The purpose of this paper is to review and illustrate historical milestones and evolutionary stages of public sector reforms in such a typical transitional society as Kazakhstan through the prism of existing e-government development strategies, implementation models and institutional regulations.
The research is mostly based on a retrospective analysis of technology-driven public sector reforms and content analysis of various e-government strategies and platforms implemented by national and local executive authorities in Kazakhstan for the last two decades.
The results of the analysis has confirmed previously made assumptions that typical developing states tend to adopt different non-linear and multidimensional implementation strategies in advancing e-government reforms in comparison with developed countries. As it turns out, the continuity of actual stages or levels of such development not always corresponds in a consecutive manner to the formal phases of the most popular e-government maturity models proposed previously in academic literature.
One of the fundamental limitations of the case study is that its findings and recommendations could relate only to a limited number of countries that have similar political, socioeconomic and administrative contexts.
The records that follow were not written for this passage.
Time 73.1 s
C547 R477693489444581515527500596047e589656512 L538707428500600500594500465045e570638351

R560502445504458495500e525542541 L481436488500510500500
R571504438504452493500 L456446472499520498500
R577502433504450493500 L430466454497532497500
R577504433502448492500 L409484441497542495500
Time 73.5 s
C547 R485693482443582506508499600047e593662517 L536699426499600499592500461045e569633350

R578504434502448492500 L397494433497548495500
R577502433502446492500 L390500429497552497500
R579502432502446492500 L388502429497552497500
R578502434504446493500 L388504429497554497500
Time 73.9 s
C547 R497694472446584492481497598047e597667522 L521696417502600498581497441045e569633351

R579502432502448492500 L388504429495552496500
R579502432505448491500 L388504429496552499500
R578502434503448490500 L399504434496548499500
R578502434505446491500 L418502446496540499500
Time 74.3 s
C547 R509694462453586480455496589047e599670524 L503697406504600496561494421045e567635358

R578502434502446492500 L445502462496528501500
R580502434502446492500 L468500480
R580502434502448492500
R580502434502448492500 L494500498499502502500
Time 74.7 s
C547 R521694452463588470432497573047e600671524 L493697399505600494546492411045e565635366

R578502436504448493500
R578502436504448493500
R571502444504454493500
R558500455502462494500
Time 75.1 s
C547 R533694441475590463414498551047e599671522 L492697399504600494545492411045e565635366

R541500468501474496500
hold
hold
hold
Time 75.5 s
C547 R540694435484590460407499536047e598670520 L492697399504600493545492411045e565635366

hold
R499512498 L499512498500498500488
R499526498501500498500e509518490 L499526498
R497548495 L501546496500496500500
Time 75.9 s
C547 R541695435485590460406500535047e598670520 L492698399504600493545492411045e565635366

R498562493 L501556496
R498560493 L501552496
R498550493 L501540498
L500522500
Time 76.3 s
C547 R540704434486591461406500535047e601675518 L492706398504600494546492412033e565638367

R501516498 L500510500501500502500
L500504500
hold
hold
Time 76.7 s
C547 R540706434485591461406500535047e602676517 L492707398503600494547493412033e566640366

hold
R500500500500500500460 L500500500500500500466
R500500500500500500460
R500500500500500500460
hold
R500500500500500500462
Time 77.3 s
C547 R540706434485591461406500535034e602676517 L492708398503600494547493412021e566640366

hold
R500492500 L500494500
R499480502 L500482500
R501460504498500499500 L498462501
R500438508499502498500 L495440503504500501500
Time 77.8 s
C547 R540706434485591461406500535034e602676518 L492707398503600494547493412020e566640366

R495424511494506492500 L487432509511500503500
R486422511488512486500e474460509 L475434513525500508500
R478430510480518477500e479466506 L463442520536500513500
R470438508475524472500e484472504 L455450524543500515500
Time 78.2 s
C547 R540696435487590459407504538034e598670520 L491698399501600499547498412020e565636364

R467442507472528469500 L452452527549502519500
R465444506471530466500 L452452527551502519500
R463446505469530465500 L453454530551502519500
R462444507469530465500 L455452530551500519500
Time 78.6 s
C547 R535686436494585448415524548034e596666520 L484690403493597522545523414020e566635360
Taking into account the fact that Kazakhstan is not only a typical developing economy but also a transitional post-communist and post-totalitarian society that has its own unique political and socioeconomic features of governance, the results of case study could not be generalized and extrapolated to all developing countries, presumably narrowing them only to a very limited number of similar states, mostly, in Eastern Europe, Caucasus and Central Asia.
The main practical contribution of the article is that it provides a close review of e-government politics in Kazakhstan that could be helpful for policy makers and practitioners in evaluating, learning and improving the work of various technology-driven public sector projects in the area, especially from a regulatory point of view.
This inherently ethnographic narrative, which is based on the analysis of e-government legislation and implementation strategies derived from diverse administrative practices, could be interesting for those who seek to understand an ever-changing truly evolutionary nature of technology-driven public sector reforms in a typical transitional society.